CHAPTER ELEVEN

HAPPINESS lasted until the hour before dawn.

At some time during this truly extraordinary night they’d moved. The bed made for an army had some very real advantages-like sheets-against the alternative of odd pieces of slot-car set digging in their spines. Raoul had carried his bride there at last, and some time long after that they’d slept.

But in the hour before dawn she woke.

She lay, curved into the warmth of her husband’s body. She listened to his soft breathing, she felt his heartbeat, and she knew that here she could find a home.

But could she? Too much had happened too fast for this to seem like a happy ending. Too much had happened for her to take it in and with the first weak light of morning came the slivers of doubt. The fog edged back.

Could she stay here?

Last night she’d melted into him, yet how much of a considered choice had it been? What did she know of him and this whole surreal situation she’d landed herself in?

In this hour before dawn the doubts flooded back in force.

This was a strange and enigmatic man. He was a doctor, yet she’d seen nothing of his medicine. He was a prince, though she knew nothing of his country.

She’d known this man for two days. Could she spend the rest of her life beside him?

Yes, her heart was saying, but in the coldness before dawn there was room for her head to work as well.

Dominic’s ashes were back in Australia and the ink was barely dry on his death certificate.

And she had an appointment.

Yesterday she’d rung a business acquaintance-the woman who organised the export of her yarns. Claire lived in Vesey and it had been Claire who’d organised her initial itinerary. Jess scarcely knew her but Claire’s business depended on Jess’s custom and yesterday it had seemed time to call in favours.

Claire knew all about what had happened to her-by now all the country did. She’d sounded astounded and sympathetic, but above all she’d been businesslike. If Jess wanted to get back to Australia-as yesterday Jess had assured her she did-then certainly Claire would organise a car to meet her. At the back entrance to the castle? Surely. Why so early? To avoid the Press? Yes, she understood that, too.

Those arrangements had been made yesterday, with her head.

And forgotten last night, with her heart.

She checked her watch in the stillness. Raoul stirred a little and murmured as she moved away from him. For a moment she thought he’d wake-but he settled again.

It was too late to ring Claire to stop the car. She’d have already left from Vesey.

She needed to go out and find her. Apologise. Tell her she was staying.

Was she staying?

Yes, her heart screamed. Raoul… Maybe Raoul loved her?
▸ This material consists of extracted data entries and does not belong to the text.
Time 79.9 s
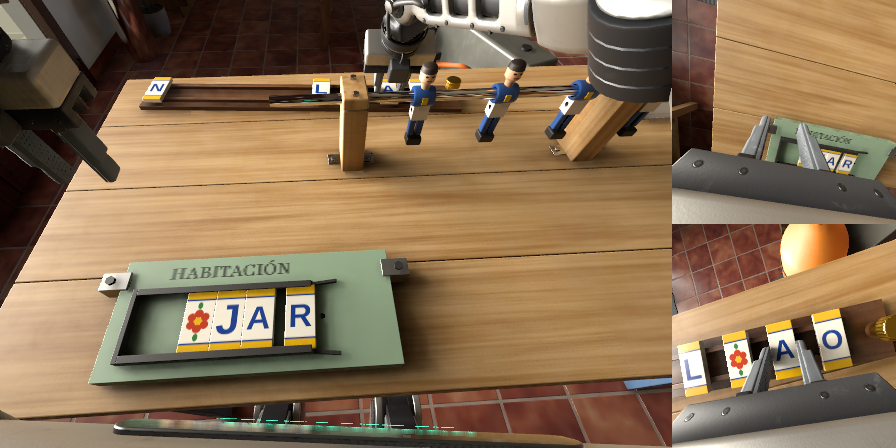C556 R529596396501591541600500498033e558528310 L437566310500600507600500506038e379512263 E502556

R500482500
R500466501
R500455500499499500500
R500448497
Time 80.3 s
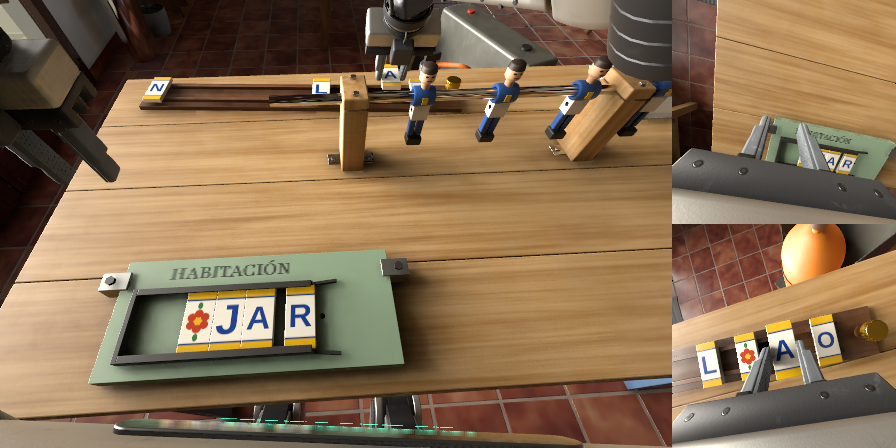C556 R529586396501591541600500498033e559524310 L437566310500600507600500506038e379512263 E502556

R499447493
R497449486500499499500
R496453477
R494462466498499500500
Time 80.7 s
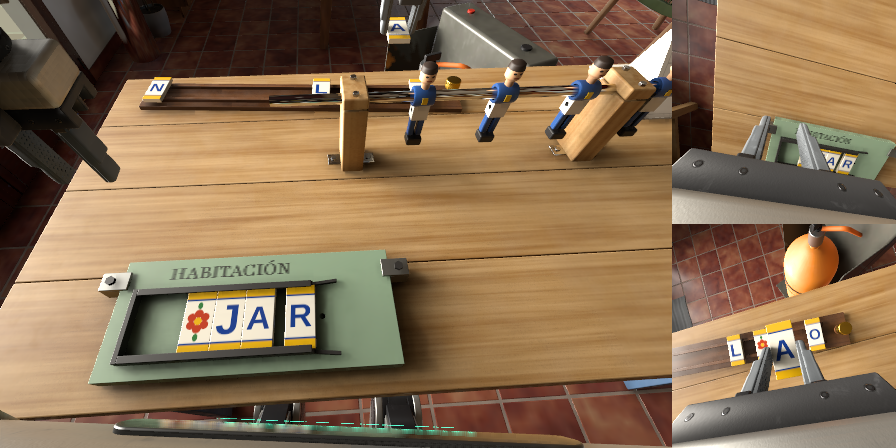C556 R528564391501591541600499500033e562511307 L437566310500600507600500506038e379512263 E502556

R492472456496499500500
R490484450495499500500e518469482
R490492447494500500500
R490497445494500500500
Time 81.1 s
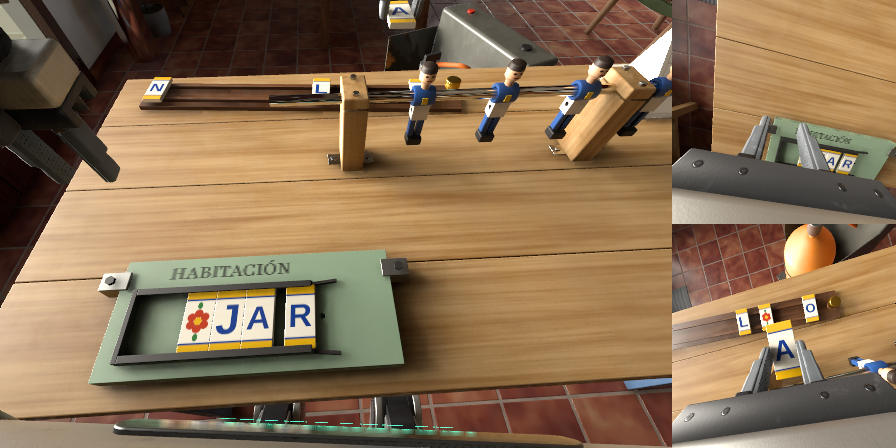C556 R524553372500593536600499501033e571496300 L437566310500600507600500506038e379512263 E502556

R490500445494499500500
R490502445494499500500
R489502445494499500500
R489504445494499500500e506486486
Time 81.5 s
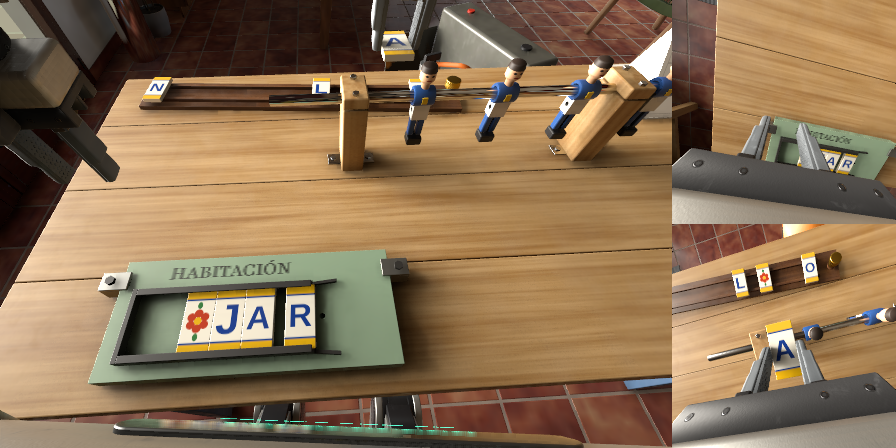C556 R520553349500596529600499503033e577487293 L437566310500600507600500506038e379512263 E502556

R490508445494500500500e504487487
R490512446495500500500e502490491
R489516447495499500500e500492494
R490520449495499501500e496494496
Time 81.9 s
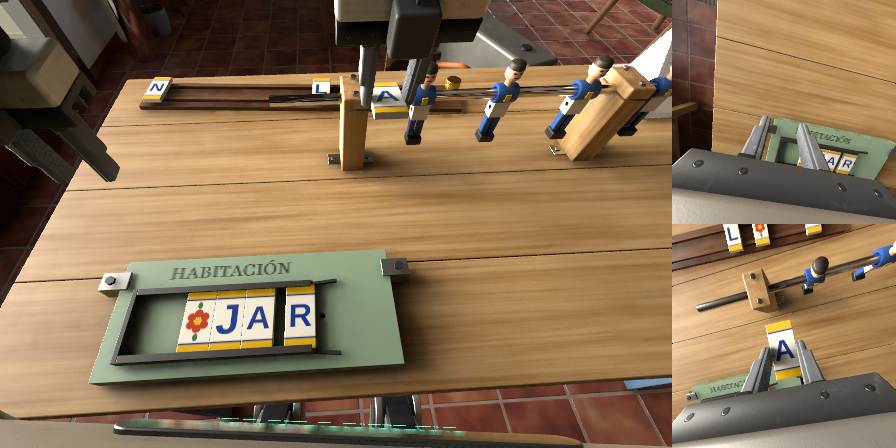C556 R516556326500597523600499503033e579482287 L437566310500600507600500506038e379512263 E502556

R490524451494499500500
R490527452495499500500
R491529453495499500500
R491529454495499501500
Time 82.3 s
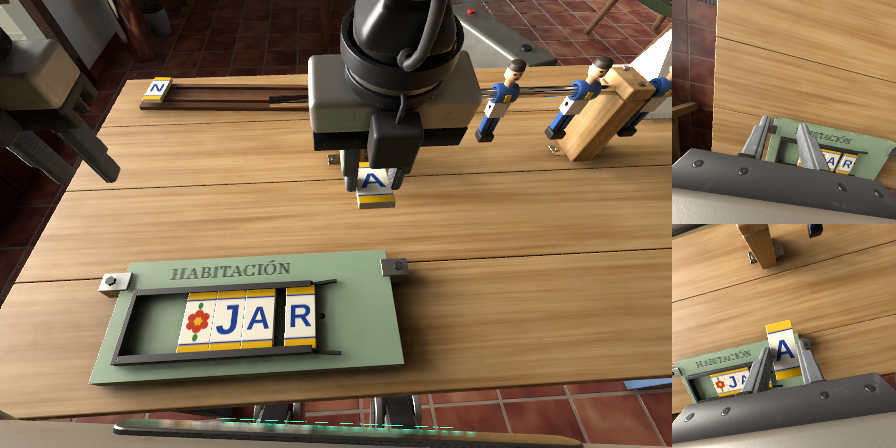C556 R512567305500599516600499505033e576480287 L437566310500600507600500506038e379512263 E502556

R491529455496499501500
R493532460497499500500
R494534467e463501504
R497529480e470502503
But how could he be thinking that, when he’d known her for such a short time? She’d thought she’d loved Warren. How could she be sure that this was different?

It was different.

But to leave Dominic’s home country…

She turned in the bed, away from her husband. The fire was still glowing, sending a soft light over the room, but the first faint tinges of morning were turning the windows grey and bleak.

She slid out of bed and went to the window.

For a long time she stood there, staring outward over the grey, pre-dawn sea.

A princess in her tower?

This was a fairy tale, she thought. An impossibility. Real women didn’t marry princes and become princesses.

Real women didn’t get happy ever after.

This was a marriage of convenience. She knew that. The love and laughter of the night before had simply camouflaged it for a little. Now the greyness of the morning was hauling back the thick blanket of depression that had hung over her since Dominic’s death.

‘Who do you think you are?’ she demanded of herself. ‘A real-life princess? Be serious.’

Still…

She looked back at Raoul and he was waking, reaching for her and finding her gone. His eyes were open and he was smiling and her heart twisted within.

Any minute now he’d be irrevocably tied. Any minute now he’d fall in love.

She had already.

‘Come back to bed,’ he told her, holding out his hand in an imperious order. ‘My wife.’

His wife.

How could that be? She was no one’s wife. She was no one’s mother. She’d told herself that after Warren’s betrayal; after Dominic’s loss. She’d had enough pain to last a lifetime. How could she expose herself to more?

She couldn’t. That was why she’d made this offer to Raoul. He could safely use her as his wife in name only, because she intended to be no one’s wife and no one’s mother forever.

Could one night’s love and laughter change her mind?

Raoul was watching her, his eyes concerned. ‘What is it, my love?’

‘It’s all been so fast.’

‘It has,’ he said softly. ‘But I’m old enough to believe in magic. Aren’t you?’

‘I don’t know.’

‘Magic has happened for me,’ he murmured. ‘You asked me why I hadn’t married before? I thought I didn’t want to marry. But Jess, if I’d met you ten years ago…’

‘Don’t,’ she begged, and as he made to rise she backed a little. ‘No.’

‘No?’

‘My head’s having trouble holding this in.’

‘And your heart?’

‘That’s the trouble,’ she told him, seriously, knowing that he wouldn’t push. ‘My heart is jumping round like a stupid jumping bean. There’s Dominic…’

‘Jess, I’m not asking you to be unfaithful to Dominic,’ he said gently. ‘Dominic is your son. He’s your love. Your baby. He’ll always have the place of honour in your heart, and in mine also. His presence will stay in our family with love. Jess, can we be family? Can you let us share?’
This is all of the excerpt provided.